Feasibility of a mental practice intervention in stroke patients in nursing homes; a process evaluation
1 Research Centre for Autonomy and Participation of Persons with a Chronic Disease, Department of Health and Technique, Zuyd University of Applied Sciences, Heerlen, The Netherlands
2 Centre of Expertise in Life Sciences, Zuyd University of Applied Sciences, Heerlen, The Netherlands
3 CAPHRI School for Public Health and Primary Care, Maastricht University, Maastricht, The Netherlands
4 Department of Health Care and Nursing Science, Faculty of Health, Medicine and Life Sciences, Maastricht University, Maastricht, The Netherlands
5 Klevarie Nursing Home, Vivre foundation, Maastricht, The Netherlands
6 Department of Health and Care, Zuyd University of Applied Sciences, Heerlen, The Netherlands
7 Department of Rehabilitation, Faculty of Health, Medicine and Life Sciences, Maastricht University, Maastricht, The Netherlands
8 Oxford Centre for Enablement, Oxford, Great-Britain
9 Department of General Practice, Faculty of Health, Medicine and Life Sciences Maastricht University, Maastricht, The Netherlands
BMC Neurology 2010, 10:74 doi:10.1186/1471-2377-10-74Published: 24 August 2010
Within a multi-centre randomised controlled trial in three nursing homes, a process evaluation of a mental practice intervention was conducted. The main aims were to determine if the intervention was performed according to the framework and to describe the therapists' and participants' experiences with and opinions on the intervention.

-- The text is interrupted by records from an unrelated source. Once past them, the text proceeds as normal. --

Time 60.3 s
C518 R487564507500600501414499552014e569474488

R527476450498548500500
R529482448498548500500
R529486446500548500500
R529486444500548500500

The six week mental practice intervention was given by physiotherapists and occupational therapists in the rehabilitation teams and consisted of four phases: explanation of imagery, teaching patients how to use imagery, using imagery as part of therapy, and facilitating the patient in using it alone and for new tasks. It had a mandatory and an optional part. Data were collected by means of registration forms, pre structured patient files, patient logs and self-administered questionnaires.
A total of 14 therapists and 18 patients with stroke in the sub acute phase of recovery were involved. Response rates differed per assessment (range 57-93%). Two patients dropped out of the study (total n = 16). The mandatory part of the intervention was given to 11 of 16 patients: 13 received the prescribed amount of mental practice and 12 practiced unguided outside of therapy. The facilitating techniques of the optional part of the framework were partly used. Therapists were moderately positive about the use of imagery in this specific sample. Although it was more difficult for some patients to generate images than others, all patients were positive about the intervention and reported perceived short term benefits from mental practice.
The intervention was less feasible than we hoped. Implementing a complex therapy delivered by existing multi-professional teams to a vulnerable population with a complex pathology poses many challenges.